Not even the controversies that surrounded the horse could diminish his stature in the eyes of the public. After Turner was fired, replaced by Doug Peterson, his regular rider, Jean Cruguet, also was let go, and the mount was given to Angel Cordero Jr. Then Polston, resigned. Finally, the owners’ partnership was dissolved following a heated court battle.
“People do get divorced,” Sally Hill said. “It certainly wasn’t what any of us wanted. Even with all the controversies, I still thank God for all the wonderful memories. No one can ever take that away from us. All I can think of is what an incredible story it was and how lucky we are to have been a part of it.”
Most people have no idea how close to death Seattle Slew came between his 3-year-old year and 4-year-old year when he was became ill with a severe viral infection.
“I’ve seen other horses with the same thing,” Mickey Taylor said, “and they died within 24 hours. But he had the heart and the fight.”
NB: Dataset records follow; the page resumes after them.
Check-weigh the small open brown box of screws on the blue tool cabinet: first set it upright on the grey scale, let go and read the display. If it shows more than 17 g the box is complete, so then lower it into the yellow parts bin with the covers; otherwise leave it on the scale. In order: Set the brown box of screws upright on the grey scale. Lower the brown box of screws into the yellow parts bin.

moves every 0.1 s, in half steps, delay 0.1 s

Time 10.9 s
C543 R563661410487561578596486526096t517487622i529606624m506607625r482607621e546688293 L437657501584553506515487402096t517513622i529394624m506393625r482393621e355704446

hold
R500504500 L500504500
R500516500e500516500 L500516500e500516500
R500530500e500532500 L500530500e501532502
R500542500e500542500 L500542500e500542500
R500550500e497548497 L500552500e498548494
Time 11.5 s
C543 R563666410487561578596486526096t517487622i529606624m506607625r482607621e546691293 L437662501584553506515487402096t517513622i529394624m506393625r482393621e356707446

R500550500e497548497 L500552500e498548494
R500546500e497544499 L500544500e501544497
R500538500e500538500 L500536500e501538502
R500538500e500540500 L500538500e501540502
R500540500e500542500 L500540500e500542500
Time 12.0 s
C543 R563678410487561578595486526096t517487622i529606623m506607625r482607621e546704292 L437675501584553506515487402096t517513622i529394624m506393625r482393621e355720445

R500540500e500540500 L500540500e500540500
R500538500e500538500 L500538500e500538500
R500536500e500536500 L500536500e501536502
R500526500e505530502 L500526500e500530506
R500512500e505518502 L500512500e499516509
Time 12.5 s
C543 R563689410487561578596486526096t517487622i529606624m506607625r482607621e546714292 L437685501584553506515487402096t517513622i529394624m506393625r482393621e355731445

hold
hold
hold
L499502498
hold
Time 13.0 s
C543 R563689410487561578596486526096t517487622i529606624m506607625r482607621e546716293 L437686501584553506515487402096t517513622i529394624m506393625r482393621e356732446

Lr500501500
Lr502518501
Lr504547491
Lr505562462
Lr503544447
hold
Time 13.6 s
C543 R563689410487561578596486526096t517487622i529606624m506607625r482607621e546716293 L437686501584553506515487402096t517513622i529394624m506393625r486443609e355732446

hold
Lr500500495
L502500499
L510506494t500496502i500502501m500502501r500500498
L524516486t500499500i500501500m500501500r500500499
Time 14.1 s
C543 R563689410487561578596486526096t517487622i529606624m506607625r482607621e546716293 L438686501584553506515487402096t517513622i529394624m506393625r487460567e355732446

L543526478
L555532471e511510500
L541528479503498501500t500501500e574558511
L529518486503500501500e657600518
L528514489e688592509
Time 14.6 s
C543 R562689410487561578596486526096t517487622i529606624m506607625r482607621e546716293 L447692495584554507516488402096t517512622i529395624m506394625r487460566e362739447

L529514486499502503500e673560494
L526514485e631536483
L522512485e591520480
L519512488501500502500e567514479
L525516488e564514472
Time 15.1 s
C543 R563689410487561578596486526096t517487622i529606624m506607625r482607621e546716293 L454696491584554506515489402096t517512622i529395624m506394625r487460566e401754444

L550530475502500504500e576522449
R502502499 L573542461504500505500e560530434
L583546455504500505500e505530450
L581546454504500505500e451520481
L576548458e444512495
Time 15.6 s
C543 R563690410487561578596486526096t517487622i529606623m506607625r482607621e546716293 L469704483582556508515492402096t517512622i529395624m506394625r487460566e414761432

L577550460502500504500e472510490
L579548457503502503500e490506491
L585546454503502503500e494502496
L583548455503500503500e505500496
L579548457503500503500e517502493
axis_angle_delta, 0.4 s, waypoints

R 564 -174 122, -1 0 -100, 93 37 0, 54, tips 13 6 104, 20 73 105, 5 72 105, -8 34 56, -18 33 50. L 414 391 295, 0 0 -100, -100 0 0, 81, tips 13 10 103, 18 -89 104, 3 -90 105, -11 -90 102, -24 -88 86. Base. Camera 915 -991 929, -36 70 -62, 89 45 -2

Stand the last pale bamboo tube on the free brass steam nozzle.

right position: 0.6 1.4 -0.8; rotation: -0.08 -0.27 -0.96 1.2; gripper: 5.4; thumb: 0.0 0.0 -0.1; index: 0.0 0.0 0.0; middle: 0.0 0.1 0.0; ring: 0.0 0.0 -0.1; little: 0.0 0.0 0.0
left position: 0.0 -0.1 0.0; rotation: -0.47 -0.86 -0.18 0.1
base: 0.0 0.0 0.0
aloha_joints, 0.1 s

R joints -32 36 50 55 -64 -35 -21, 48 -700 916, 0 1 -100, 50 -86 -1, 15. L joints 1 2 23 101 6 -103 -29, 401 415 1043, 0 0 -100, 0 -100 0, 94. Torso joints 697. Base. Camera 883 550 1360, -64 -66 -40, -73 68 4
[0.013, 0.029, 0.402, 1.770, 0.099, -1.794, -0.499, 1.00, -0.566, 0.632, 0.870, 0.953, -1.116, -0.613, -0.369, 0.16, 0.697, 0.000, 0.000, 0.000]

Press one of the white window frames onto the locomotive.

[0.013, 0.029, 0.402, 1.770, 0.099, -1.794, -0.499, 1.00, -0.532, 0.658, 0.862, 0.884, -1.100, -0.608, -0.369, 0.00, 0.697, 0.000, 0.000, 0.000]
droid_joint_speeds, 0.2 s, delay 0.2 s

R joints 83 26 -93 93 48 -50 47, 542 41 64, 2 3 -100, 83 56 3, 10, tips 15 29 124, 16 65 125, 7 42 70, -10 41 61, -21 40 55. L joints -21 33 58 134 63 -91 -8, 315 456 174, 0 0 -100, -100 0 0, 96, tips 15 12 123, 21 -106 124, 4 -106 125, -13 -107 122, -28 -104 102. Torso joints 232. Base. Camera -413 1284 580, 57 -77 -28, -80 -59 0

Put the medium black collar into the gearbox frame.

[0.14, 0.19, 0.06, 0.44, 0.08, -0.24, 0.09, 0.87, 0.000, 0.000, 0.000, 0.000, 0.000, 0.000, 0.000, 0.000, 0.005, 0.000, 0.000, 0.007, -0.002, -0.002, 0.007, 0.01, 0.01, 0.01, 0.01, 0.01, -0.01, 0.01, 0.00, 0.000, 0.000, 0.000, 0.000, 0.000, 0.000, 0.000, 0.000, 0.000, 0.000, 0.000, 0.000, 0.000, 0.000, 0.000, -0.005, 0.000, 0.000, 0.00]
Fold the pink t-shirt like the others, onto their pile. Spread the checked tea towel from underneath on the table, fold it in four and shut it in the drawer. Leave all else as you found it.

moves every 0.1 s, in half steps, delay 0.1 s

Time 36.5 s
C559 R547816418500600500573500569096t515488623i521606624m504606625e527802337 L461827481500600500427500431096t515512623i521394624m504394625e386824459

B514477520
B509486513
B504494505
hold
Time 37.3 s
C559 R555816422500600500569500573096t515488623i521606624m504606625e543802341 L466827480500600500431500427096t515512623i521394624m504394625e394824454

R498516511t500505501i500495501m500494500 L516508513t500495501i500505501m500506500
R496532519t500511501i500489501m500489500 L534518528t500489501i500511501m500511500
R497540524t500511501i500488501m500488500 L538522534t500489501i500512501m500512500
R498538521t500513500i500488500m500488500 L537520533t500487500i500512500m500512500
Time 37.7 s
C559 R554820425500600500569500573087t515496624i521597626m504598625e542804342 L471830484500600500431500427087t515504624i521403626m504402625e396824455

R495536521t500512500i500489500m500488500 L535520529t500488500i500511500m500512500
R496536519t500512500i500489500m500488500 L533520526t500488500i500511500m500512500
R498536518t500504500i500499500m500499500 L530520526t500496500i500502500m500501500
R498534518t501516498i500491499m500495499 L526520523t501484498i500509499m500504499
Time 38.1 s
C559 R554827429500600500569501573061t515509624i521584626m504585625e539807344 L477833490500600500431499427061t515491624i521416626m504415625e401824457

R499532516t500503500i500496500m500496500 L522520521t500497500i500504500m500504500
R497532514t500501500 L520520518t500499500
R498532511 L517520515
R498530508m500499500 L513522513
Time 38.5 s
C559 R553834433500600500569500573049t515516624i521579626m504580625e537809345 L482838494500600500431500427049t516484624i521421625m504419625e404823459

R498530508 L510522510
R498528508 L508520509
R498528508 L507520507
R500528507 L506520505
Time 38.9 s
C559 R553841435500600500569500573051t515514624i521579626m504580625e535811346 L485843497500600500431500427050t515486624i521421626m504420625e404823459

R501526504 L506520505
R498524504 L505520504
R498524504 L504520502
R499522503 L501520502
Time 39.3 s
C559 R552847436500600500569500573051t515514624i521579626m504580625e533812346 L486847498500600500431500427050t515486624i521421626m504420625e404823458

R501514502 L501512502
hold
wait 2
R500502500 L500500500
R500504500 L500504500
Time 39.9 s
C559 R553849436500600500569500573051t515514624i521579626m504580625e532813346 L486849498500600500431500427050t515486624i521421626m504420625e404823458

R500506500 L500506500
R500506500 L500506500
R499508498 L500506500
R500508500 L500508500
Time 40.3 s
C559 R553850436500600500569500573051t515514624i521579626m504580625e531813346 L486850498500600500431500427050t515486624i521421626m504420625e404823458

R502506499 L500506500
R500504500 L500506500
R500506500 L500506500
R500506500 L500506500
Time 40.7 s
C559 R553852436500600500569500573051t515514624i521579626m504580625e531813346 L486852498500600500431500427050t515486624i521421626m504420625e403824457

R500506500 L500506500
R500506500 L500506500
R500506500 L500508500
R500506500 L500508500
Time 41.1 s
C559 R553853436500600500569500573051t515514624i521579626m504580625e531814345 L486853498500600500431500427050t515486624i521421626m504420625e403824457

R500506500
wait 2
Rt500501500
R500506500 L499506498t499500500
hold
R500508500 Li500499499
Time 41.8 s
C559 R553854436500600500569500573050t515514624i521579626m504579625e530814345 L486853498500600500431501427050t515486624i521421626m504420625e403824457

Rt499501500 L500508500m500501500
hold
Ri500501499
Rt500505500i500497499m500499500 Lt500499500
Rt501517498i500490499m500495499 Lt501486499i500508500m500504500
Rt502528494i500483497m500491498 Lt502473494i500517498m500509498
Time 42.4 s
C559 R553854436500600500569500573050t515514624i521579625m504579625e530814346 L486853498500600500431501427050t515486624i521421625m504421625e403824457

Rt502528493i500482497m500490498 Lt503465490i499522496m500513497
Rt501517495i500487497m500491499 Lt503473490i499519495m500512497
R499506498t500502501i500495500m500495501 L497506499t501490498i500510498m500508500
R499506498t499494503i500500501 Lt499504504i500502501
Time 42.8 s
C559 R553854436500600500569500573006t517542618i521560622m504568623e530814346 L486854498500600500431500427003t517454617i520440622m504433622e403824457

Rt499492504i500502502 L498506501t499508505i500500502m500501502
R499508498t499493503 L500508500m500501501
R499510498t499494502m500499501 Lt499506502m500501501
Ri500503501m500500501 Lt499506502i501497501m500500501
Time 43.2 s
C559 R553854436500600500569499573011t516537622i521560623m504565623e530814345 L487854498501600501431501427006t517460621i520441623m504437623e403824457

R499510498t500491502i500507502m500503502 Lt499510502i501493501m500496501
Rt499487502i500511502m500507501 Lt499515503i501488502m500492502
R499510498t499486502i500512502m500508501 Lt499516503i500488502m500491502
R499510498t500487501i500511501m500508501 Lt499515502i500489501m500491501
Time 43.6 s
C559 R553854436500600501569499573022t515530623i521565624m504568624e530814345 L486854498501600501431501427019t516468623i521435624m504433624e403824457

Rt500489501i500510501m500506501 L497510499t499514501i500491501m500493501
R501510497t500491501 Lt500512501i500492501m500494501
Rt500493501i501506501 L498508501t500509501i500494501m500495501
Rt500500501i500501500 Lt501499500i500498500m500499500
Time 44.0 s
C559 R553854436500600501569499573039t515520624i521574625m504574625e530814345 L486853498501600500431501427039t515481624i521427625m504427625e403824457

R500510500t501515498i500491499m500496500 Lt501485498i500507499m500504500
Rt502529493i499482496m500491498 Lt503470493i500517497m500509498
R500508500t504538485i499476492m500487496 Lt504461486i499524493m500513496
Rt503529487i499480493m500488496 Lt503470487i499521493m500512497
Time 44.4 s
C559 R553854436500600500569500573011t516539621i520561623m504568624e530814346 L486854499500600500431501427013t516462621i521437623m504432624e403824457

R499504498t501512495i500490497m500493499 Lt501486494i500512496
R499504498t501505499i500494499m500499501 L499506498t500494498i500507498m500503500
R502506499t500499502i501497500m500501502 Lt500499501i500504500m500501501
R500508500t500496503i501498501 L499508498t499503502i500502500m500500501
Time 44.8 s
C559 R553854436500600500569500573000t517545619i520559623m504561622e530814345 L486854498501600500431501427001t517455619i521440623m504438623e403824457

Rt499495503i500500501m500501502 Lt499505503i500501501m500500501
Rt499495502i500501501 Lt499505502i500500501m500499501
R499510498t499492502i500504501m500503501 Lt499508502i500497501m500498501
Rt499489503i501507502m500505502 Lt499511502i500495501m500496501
Slew would need every ounce of heart and fight to battle other maladies that plagued him later in life. While at Three Chimneys Farm, he suffered from a severe back problem that required two surgeries and also suffered from arthritis. He eventually was moved to the quieter environment of Hill ‘N’ Dale Farm. Even as his condition began to deteriorate and he had problems keeping his balance, he never stopped fighting. But his youthful spirit finally lost out to the reality of old age.
And so, as Seattle Slew lay in his stall on the anniversary of his Kentucky Derby victory, it was Derby Day 1977 once again. The crowd was cheering. He was bulling his way through horses and running free. The finish line was getting closer. There was no turning back. It was the perfect time to say farewell. It was a good day to die.